Quantile Digest (q-digest)

Quantile Digest, or q-digest, is a tree-based stream summary algorithm that was proposed by Nisheeth Shrivastava, Subhash Suri et al. in 2004 in the context of monitoring distributed data from sensors.

from pdsa.rank.qdigest import QuantileDigest

qd = QuantileDigest(3, 5)
for i in range(100):
    qd.add(random.randrange(0, 8))
qd.compress()

qd.quantile_query(0.5)
qd.inverse_quantile_query(5)
qd.interval_query(2, 6)

Build a q-digest

Quantile Digest is designed to be built on integer numbers from a known range.

The range of the supported integers is defined by the number of bytes in thier maximal representation. Thus, for k-bytes integers, the range will be [0, 2^k - 1].

from pdsa.rank.qdigest import QuantileDigest

qd = QuantileDigest(3, 5)

Note

The ranges up to 32 bytes only are supported in the current implementation.

Add element into q-digest

qd.add(5)

Quantile Query

Given a fraction q from [0, 1], the quantile query is about to find the value whose rank in a sorted sequence of the n values is q * n.

qd.quantile_query(0.95)

Inverse Quantile Query

Given an element, the inverse quantile query is about to find its rank in sorted sequence of values.

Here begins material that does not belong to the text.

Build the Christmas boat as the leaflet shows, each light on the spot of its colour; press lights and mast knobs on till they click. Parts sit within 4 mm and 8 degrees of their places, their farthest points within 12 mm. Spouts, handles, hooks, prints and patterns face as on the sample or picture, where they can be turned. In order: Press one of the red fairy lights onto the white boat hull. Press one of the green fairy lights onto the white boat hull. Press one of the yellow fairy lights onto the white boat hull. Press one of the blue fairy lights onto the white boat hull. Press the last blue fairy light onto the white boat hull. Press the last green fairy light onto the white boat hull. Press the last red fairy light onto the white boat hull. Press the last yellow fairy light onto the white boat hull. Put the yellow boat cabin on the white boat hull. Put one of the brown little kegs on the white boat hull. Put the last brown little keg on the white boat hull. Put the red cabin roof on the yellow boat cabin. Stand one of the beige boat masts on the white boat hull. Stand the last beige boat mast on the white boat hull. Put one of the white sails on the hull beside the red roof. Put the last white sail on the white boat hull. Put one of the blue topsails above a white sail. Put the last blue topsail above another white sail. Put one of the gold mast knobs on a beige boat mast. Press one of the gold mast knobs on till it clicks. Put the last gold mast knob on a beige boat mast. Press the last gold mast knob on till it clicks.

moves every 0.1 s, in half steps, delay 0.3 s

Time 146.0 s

qd.inverse_quantile_query(4)

Interval (range) Query

Given a value the interval (range) query is about to find the number of elements in the given range in the sequence of elements.

qd.interval_query(3, 6)

Merge q-digests

qd1.merge(qd2)

Warning

Only q-digets with same compression_factor and range are possible to merge correctly.

Length of the q-digest

Length of the q-digest is the number of buckets (nodes) included into the q-digest.

print(len(qd))

Size of the q-digest in bytes

print(qd.sizeof())

Warning

Since we can’t calculate exact size of a dict in Cython, this function return some estimation based an ideal size of keys, values of each bucket.

Count of elements in the q-digest

print(qd.count())

Warning

While we can’t say exactly which elements are in the q-digest, (because the compression is a lossy operation), it’s still possible to say how many in total elements were added.